Clinical Summary[edit]
This 68-year-old white male had a local excision of a pigmented lesion (melanoma) on the skin of his back. Three years later he became aware of a "lump" in his left axilla. Examination confirmed the presence of a 2.3-cm nodular lesion. Subsequently, the patient underwent a surgical procedure for removal of axillary lymph nodes.
This is a gross photograph of skin with melanoma. Note the black pigment, multiple satellite nodules, and focal ulceration. Some of the satellite nodules affect the nipple.
This is a gross photograph of lymph nodes almost entirely replaced by black pigment (melanin).
This is a low-power photomicrograph of lymph node that is almost completely replaced/filled with tumor. This lymph node has a capsule (1) and some remaining lymphocytes (2) but the remainder of the node is replaced by tumor cells.
This higher-power photomicrograph shows the remaining portion of lymph node (arrow). The rest of the lymph node is invaded by a neoplasm composed of cells with lighter eosinophilic cytoplasm and pigment.
This is a higher-magnification showing the abundant extracellular melanin (arrows) surrounding the tumor cells. This section of neoplasm shows the numerous cells with abundant cytoplasm and brown pigment within the cytoplasm of some of these cells.

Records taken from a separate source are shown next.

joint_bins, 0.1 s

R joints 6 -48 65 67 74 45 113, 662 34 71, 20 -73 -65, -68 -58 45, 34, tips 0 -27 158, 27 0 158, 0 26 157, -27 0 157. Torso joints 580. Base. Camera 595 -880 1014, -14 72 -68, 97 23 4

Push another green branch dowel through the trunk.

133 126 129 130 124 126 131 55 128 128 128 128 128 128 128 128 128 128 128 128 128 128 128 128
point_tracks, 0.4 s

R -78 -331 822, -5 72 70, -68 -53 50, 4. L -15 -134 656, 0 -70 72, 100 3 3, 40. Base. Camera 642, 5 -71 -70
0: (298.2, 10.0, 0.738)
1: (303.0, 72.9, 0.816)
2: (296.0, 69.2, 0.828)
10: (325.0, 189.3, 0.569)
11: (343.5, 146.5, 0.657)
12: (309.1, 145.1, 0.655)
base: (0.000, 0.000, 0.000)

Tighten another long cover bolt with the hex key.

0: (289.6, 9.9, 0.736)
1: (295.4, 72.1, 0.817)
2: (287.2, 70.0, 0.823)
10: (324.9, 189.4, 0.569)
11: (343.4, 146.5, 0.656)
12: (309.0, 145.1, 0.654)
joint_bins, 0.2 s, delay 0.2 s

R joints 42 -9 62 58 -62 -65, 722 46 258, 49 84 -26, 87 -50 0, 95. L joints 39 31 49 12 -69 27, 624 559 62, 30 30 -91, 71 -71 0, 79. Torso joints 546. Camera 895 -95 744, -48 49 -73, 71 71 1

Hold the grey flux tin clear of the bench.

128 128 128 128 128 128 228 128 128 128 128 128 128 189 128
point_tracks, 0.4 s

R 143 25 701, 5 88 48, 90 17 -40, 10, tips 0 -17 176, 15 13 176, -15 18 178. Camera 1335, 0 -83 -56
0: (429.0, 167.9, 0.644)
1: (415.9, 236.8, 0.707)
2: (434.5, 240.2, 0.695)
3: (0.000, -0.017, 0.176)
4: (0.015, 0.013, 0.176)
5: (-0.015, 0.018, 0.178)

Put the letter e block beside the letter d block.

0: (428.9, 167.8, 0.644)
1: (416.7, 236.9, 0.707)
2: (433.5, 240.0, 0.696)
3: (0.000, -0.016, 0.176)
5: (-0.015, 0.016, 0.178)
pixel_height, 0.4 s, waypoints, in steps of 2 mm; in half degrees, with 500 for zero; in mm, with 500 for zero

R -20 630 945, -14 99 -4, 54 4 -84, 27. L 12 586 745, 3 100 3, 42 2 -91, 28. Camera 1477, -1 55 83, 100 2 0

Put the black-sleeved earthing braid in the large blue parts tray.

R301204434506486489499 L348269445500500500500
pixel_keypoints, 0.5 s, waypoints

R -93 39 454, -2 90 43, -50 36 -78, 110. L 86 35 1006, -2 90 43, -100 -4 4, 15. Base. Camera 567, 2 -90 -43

This is a higher magnification showing the abundant extracellular melanin surrounding the tumor cells (brown pigment).
This is a high-power photomicrograph of the main tumor mass with the cells growing as poorly formed nests and sheets of cells. There is little if any pigment in this section.
This is a high-power photomicrograph of the main tumor mass showing the cellular details. The individual melanoma cells contain large nuclei with irregular contours having chromatin clumped at the periphery of the nuclear membrane and prominent red (eosinophilic) nucleoli.